HONG KONG (Reuters) - Hong Kong leader Carrie Lam says she has to pile up cash at home as she has been unable to open a bank account in the global financial centre since Washington sanctioned her shortly after Beijing imposed a national security law on the city.
Beijing circumvented Hong Kong’s legislature and imposed a national security law on the former British colony on June 30, a move condemned by some foreign governments, business groups and rights groups.
Hong Kong and authorities in Beijing said the law was necessary to restore stability after more than a year of anti-government protests.
“Sitting in front of you is a chief executive of the Hong Kong SAR (Special Administrative Region) who has no banking services made available to her,” Lam told HKIBC, an English-language news channel in the city, on a preview clip shown late on Friday.
“I’m using cash for all the things,” she said. “I have piles of cash at home, the government is paying me cash for my salary because I don’t have a bank account.”

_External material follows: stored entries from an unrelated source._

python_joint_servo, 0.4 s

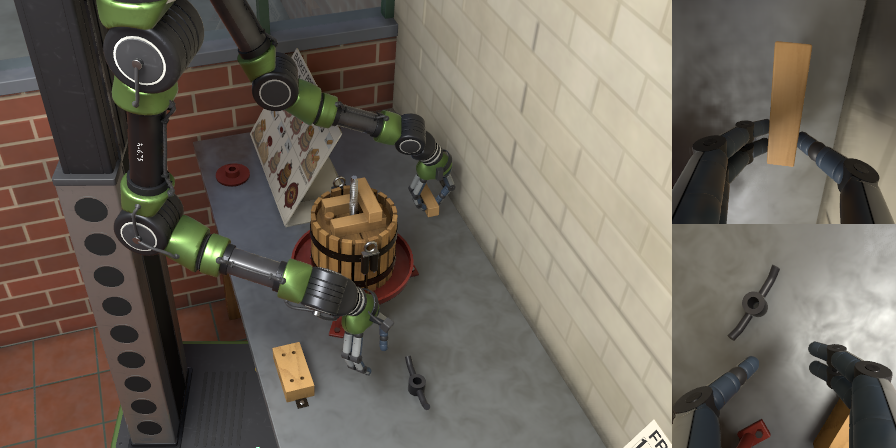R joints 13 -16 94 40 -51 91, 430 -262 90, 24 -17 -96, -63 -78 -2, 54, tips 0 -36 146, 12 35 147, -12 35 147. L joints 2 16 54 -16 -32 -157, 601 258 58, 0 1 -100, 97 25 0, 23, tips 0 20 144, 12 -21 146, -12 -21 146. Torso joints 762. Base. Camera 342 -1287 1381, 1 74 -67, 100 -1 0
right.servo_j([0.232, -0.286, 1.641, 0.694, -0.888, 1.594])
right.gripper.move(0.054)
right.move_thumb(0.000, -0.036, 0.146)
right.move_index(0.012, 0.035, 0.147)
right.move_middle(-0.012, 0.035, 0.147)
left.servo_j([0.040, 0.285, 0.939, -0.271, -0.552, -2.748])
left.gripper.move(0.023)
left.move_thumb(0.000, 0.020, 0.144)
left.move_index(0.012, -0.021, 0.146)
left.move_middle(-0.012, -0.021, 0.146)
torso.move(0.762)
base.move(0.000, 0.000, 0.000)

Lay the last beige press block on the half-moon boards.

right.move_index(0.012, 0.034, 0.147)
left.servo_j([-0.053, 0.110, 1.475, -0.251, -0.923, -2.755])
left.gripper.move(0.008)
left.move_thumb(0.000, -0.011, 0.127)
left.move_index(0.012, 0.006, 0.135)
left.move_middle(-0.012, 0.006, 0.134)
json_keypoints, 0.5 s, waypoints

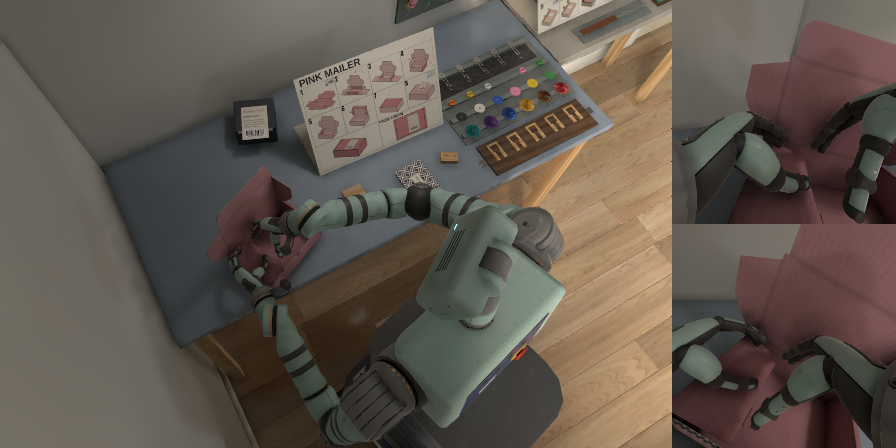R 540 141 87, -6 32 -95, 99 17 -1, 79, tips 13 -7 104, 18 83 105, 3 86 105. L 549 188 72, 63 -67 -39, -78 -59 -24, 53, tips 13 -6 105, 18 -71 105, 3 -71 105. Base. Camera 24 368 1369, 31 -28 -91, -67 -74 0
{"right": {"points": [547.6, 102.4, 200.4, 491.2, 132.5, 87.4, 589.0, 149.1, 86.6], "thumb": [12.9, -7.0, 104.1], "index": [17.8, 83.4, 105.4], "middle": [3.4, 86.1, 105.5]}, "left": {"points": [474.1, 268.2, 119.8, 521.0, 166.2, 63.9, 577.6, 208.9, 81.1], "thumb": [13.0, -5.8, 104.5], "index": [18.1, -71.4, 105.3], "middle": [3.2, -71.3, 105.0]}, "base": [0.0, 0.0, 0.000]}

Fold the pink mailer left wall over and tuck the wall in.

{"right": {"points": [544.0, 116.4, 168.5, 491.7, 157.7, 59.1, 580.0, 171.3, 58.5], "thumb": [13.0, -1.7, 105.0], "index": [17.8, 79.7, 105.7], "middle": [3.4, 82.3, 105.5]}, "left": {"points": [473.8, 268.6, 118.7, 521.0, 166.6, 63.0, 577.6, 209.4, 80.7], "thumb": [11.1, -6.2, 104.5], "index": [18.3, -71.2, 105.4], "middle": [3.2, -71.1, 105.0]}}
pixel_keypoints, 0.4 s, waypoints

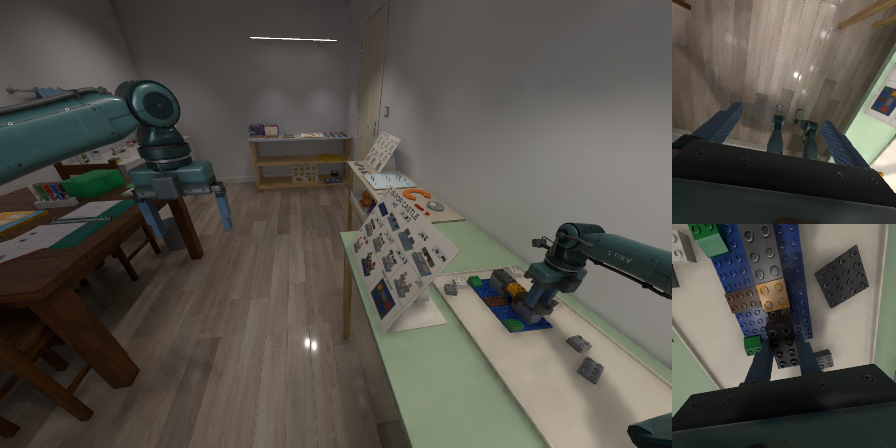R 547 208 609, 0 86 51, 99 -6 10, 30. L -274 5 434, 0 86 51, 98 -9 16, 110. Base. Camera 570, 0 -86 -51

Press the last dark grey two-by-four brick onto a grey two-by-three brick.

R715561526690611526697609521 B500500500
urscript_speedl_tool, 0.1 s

In August, the United States imposed sanctions on Lam and other top officials for what Washington says is their role in curtailing political freedoms in the territory.
“I don’t want to... deter people from serving in a public position because it is very honourable in this set of circumstances to be so unjustifiably sanctioned by the U.S. government,” Lam said.
Lam is paid about HK$5.21 million (505,286 pounds) a year, according to local media reports, making her among the highest paid public officials in the world.